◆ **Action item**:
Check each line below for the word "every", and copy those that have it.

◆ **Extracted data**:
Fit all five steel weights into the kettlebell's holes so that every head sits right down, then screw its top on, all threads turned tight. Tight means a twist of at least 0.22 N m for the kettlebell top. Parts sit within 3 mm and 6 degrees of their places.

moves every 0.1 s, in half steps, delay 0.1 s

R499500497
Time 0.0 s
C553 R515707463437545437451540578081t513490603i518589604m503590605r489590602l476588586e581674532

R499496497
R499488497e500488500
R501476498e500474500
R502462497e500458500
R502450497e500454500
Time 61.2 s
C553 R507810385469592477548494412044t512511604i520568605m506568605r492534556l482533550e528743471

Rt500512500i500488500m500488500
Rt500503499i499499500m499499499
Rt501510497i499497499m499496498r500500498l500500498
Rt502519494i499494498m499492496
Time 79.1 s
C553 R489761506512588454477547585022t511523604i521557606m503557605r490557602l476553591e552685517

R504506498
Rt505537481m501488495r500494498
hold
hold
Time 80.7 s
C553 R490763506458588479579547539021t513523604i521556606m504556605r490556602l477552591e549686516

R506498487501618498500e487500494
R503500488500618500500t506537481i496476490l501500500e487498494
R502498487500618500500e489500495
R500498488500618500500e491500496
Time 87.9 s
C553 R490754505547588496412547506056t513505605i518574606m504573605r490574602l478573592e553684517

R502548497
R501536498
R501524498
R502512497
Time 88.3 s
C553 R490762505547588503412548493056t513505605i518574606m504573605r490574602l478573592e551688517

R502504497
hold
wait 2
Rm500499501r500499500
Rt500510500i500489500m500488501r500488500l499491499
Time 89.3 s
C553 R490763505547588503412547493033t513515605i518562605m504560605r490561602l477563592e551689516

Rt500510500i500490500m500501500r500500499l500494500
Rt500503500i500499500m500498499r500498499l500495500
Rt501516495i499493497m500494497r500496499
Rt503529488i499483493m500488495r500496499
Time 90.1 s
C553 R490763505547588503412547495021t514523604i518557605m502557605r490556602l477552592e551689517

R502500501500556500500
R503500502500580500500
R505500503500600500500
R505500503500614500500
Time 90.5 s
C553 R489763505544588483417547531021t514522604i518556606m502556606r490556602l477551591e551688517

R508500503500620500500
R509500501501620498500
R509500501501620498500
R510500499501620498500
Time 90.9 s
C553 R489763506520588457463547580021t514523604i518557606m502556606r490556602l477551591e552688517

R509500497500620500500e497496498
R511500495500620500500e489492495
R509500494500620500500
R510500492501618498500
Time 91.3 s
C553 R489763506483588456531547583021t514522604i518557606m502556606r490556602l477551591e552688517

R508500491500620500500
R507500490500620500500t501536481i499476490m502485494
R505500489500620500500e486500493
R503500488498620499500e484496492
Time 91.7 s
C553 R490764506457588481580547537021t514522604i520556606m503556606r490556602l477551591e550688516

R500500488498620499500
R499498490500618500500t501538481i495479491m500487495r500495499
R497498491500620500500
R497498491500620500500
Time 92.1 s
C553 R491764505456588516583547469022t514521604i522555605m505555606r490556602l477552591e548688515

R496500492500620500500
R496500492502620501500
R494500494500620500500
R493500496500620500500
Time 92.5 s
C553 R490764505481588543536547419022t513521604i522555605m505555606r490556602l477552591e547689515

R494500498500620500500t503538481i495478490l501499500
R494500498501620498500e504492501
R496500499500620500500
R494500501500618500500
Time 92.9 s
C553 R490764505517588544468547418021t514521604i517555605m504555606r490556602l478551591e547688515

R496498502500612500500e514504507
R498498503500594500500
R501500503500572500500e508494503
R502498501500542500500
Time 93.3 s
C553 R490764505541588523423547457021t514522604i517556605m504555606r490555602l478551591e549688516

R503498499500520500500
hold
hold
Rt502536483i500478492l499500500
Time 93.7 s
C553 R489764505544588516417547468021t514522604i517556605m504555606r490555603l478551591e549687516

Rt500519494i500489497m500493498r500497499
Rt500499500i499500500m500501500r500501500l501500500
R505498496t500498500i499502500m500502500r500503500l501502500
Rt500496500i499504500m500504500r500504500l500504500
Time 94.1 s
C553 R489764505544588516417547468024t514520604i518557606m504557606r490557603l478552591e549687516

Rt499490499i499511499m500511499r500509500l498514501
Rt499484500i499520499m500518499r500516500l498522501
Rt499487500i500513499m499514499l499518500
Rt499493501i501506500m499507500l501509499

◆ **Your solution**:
Fit all five steel weights into the kettlebell's holes so that every head sits right down, then screw its top on, all threads turned tight. Tight means a twist of at least 0.22 N m for the kettlebell top. Parts sit within 3 mm and 6 degrees of their places.
moves every 0.1 s, in half steps, delay 0.1 s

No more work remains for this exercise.